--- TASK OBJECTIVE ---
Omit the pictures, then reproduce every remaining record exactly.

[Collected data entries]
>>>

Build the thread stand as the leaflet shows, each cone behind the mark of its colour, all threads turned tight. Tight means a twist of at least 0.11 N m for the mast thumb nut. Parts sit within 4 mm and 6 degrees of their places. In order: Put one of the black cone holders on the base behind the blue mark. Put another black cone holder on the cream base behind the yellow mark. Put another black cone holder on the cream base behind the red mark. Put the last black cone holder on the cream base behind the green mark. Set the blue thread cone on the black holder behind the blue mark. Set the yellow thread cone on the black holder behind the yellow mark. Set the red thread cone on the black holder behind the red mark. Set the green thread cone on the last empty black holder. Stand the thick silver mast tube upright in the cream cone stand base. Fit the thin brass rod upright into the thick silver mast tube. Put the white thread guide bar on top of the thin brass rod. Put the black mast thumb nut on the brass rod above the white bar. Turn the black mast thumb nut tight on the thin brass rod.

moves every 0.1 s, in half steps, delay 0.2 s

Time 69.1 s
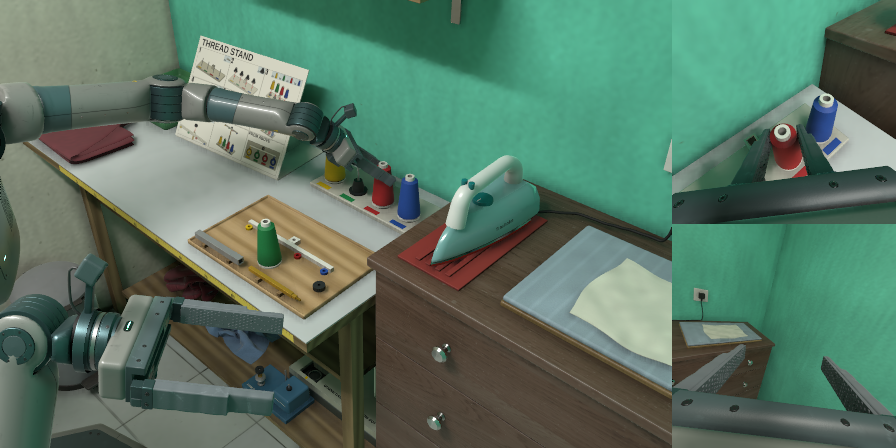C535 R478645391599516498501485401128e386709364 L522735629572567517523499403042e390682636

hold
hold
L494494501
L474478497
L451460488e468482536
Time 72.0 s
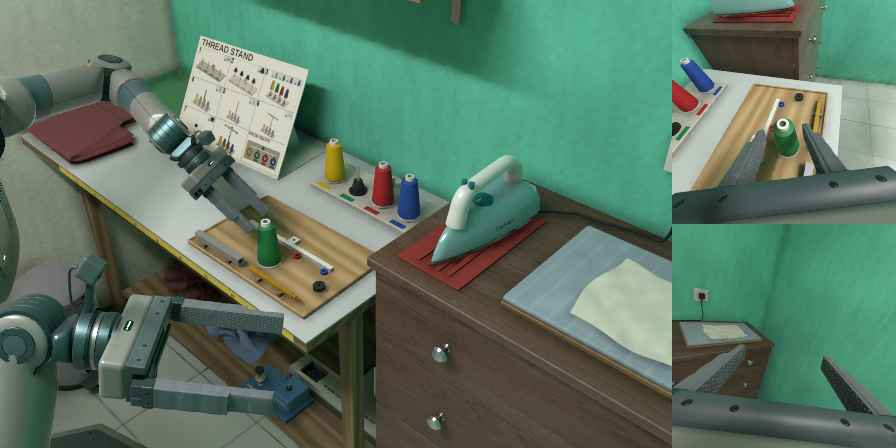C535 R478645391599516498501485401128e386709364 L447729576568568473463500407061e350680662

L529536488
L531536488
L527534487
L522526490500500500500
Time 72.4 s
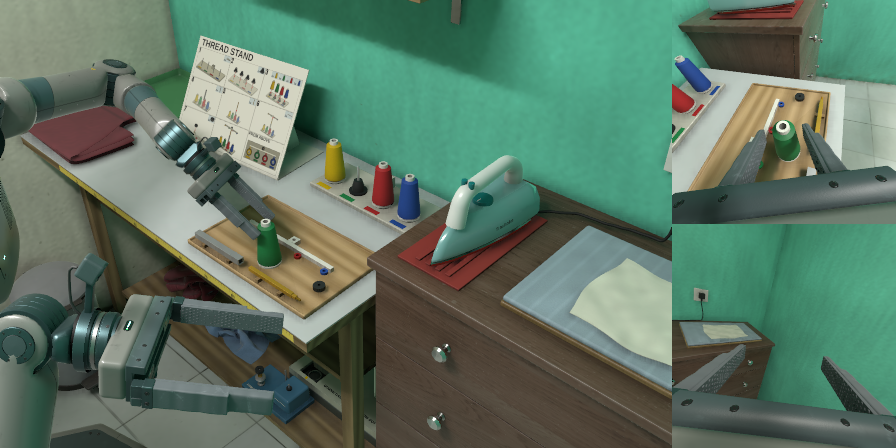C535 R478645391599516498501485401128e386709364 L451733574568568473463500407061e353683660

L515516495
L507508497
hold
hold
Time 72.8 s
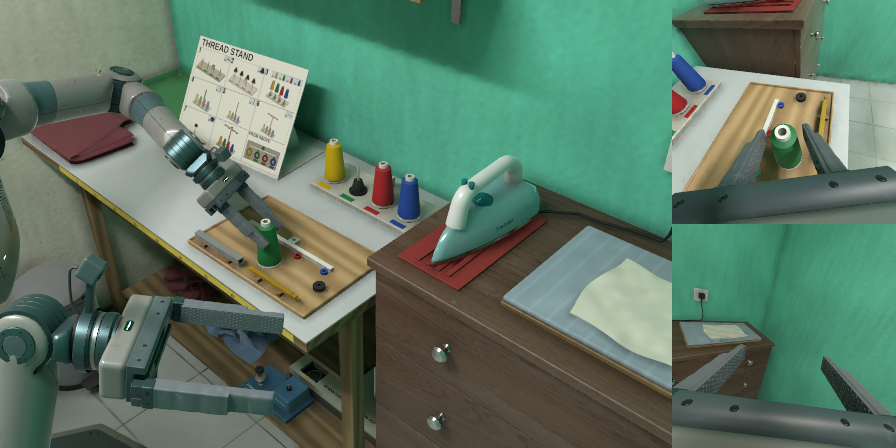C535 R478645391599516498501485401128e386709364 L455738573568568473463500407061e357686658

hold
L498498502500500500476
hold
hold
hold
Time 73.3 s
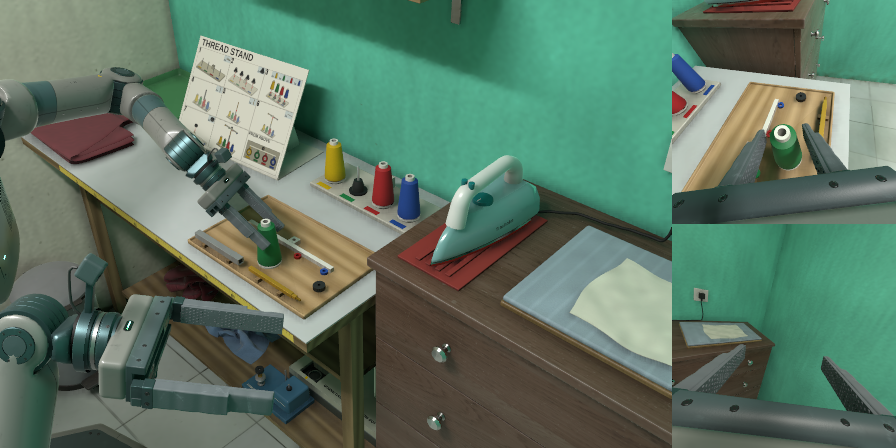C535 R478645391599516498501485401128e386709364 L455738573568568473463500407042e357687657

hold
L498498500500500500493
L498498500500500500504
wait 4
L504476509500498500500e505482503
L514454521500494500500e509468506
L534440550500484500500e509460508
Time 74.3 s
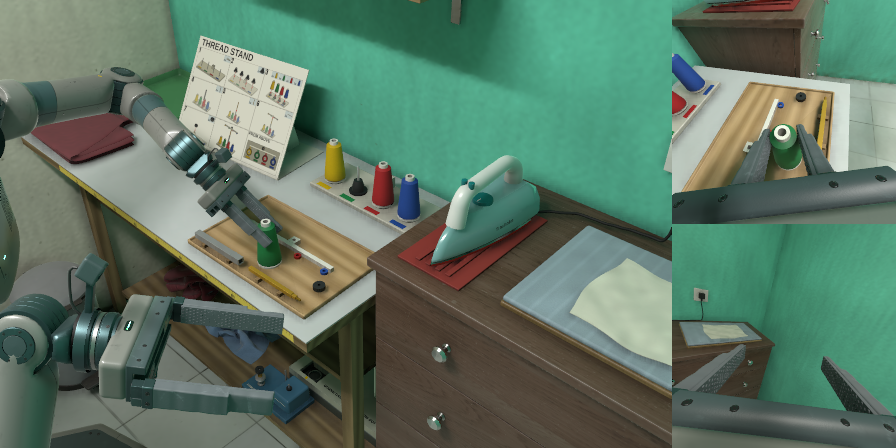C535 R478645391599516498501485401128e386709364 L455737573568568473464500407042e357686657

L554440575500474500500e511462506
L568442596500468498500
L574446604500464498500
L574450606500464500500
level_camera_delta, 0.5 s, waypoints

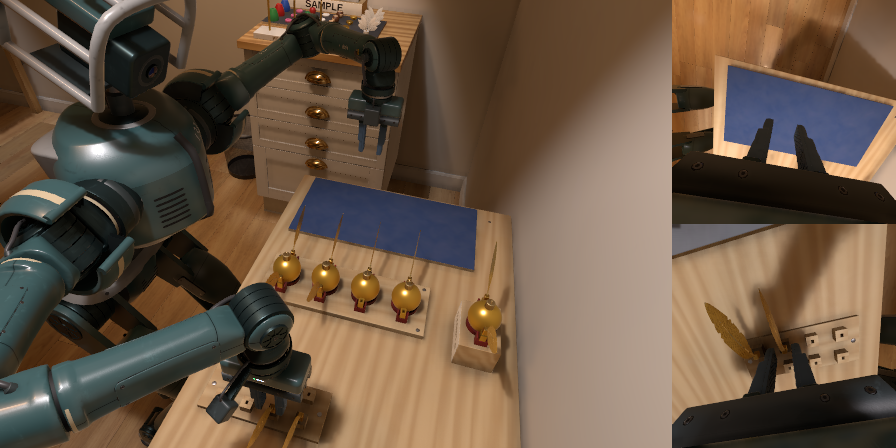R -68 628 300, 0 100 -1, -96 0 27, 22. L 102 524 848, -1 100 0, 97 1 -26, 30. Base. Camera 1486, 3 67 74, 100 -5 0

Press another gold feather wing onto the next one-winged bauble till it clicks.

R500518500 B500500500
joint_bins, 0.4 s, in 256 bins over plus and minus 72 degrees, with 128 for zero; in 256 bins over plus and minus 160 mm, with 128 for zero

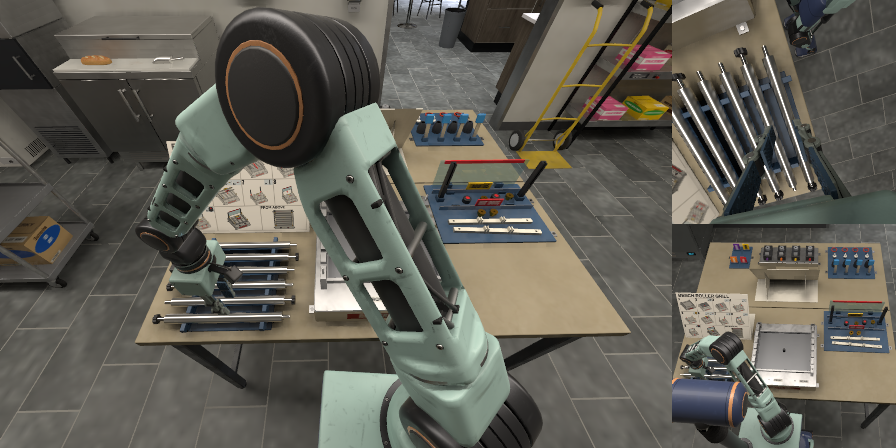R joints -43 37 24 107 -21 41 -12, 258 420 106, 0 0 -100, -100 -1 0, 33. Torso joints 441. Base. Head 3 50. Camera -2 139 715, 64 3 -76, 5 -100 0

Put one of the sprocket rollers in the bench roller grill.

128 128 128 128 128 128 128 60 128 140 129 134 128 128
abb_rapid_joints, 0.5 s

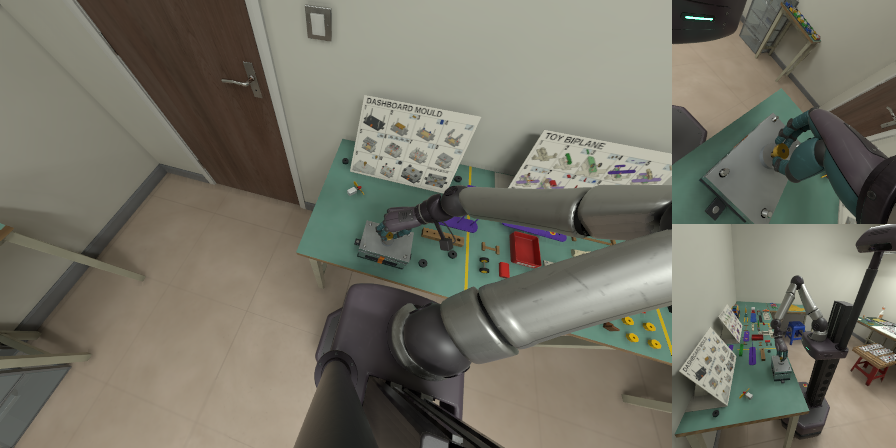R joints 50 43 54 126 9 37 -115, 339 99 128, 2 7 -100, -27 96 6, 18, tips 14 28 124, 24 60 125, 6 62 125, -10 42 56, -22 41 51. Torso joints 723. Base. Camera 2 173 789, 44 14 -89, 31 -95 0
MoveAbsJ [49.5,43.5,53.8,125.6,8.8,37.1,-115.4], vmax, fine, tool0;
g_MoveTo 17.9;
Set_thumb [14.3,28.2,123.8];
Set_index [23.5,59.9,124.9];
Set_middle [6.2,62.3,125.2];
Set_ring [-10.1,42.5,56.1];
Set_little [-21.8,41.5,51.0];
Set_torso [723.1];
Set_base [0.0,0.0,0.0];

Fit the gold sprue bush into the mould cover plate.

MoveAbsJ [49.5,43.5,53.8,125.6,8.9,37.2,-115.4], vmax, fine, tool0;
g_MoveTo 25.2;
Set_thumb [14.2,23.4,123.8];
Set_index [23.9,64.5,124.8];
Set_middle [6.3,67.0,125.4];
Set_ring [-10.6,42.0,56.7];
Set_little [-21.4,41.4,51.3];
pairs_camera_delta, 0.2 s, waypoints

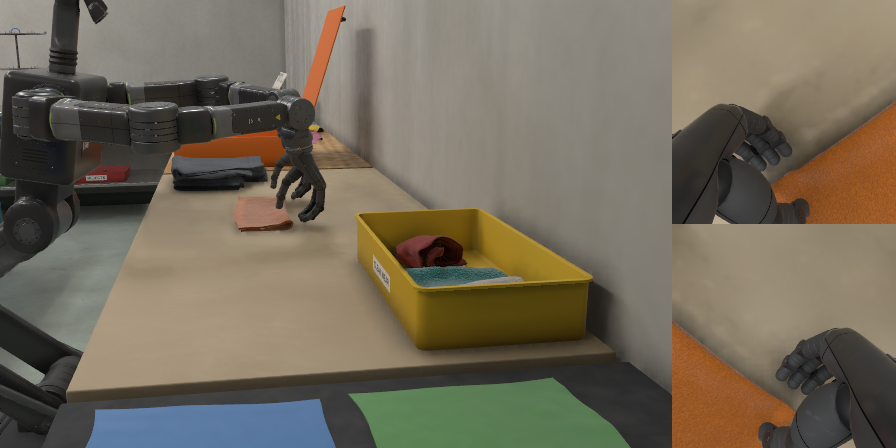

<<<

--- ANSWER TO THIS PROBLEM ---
Build the thread stand as the leaflet shows, each cone behind the mark of its colour, all threads turned tight. Tight means a twist of at least 0.11 N m for the mast thumb nut. Parts sit within 4 mm and 6 degrees of their places. In order: Put one of the black cone holders on the base behind the blue mark. Put another black cone holder on the cream base behind the yellow mark. Put another black cone holder on the cream base behind the red mark. Put the last black cone holder on the cream base behind the green mark. Set the blue thread cone on the black holder behind the blue mark. Set the yellow thread cone on the black holder behind the yellow mark. Set the red thread cone on the black holder behind the red mark. Set the green thread cone on the last empty black holder. Stand the thick silver mast tube upright in the cream cone stand base. Fit the thin brass rod upright into the thick silver mast tube. Put the white thread guide bar on top of the thin brass rod. Put the black mast thumb nut on the brass rod above the white bar. Turn the black mast thumb nut tight on the thin brass rod.

moves every 0.1 s, in half steps, delay 0.2 s

Time 69.1 s
C535 R478645391599516498501485401128e386709364 L522735629572567517523499403042e390682636

hold
hold
L494494501
L474478497
L451460488e468482536
Time 72.0 s
C535 R478645391599516498501485401128e386709364 L447729576568568473463500407061e350680662

L529536488
L531536488
L527534487
L522526490500500500500
Time 72.4 s
C535 R478645391599516498501485401128e386709364 L451733574568568473463500407061e353683660

L515516495
L507508497
hold
hold
Time 72.8 s
C535 R478645391599516498501485401128e386709364 L455738573568568473463500407061e357686658

hold
L498498502500500500476
hold
hold
hold
Time 73.3 s
C535 R478645391599516498501485401128e386709364 L455738573568568473463500407042e357687657

hold
L498498500500500500493
L498498500500500500504
wait 4
L504476509500498500500e505482503
L514454521500494500500e509468506
L534440550500484500500e509460508
Time 74.3 s
C535 R478645391599516498501485401128e386709364 L455737573568568473464500407042e357686657

L554440575500474500500e511462506
L568442596500468498500
L574446604500464498500
L574450606500464500500
level_camera_delta, 0.5 s, waypoints

R -68 628 300, 0 100 -1, -96 0 27, 22. L 102 524 848, -1 100 0, 97 1 -26, 30. Base. Camera 1486, 3 67 74, 100 -5 0

Press another gold feather wing onto the next one-winged bauble till it clicks.

R500518500 B500500500
joint_bins, 0.4 s, in 256 bins over plus and minus 72 degrees, with 128 for zero; in 256 bins over plus and minus 160 mm, with 128 for zero

R joints -43 37 24 107 -21 41 -12, 258 420 106, 0 0 -100, -100 -1 0, 33. Torso joints 441. Base. Head 3 50. Camera -2 139 715, 64 3 -76, 5 -100 0

Put one of the sprocket rollers in the bench roller grill.

128 128 128 128 128 128 128 60 128 140 129 134 128 128
abb_rapid_joints, 0.5 s

R joints 50 43 54 126 9 37 -115, 339 99 128, 2 7 -100, -27 96 6, 18, tips 14 28 124, 24 60 125, 6 62 125, -10 42 56, -22 41 51. Torso joints 723. Base. Camera 2 173 789, 44 14 -89, 31 -95 0
MoveAbsJ [49.5,43.5,53.8,125.6,8.8,37.1,-115.4], vmax, fine, tool0;
g_MoveTo 17.9;
Set_thumb [14.3,28.2,123.8];
Set_index [23.5,59.9,124.9];
Set_middle [6.2,62.3,125.2];
Set_ring [-10.1,42.5,56.1];
Set_little [-21.8,41.5,51.0];
Set_torso [723.1];
Set_base [0.0,0.0,0.0];

Fit the gold sprue bush into the mould cover plate.

MoveAbsJ [49.5,43.5,53.8,125.6,8.9,37.2,-115.4], vmax, fine, tool0;
g_MoveTo 25.2;
Set_thumb [14.2,23.4,123.8];
Set_index [23.9,64.5,124.8];
Set_middle [6.3,67.0,125.4];
Set_ring [-10.6,42.0,56.7];
Set_little [-21.4,41.4,51.3];
pairs_camera_delta, 0.2 s, waypoints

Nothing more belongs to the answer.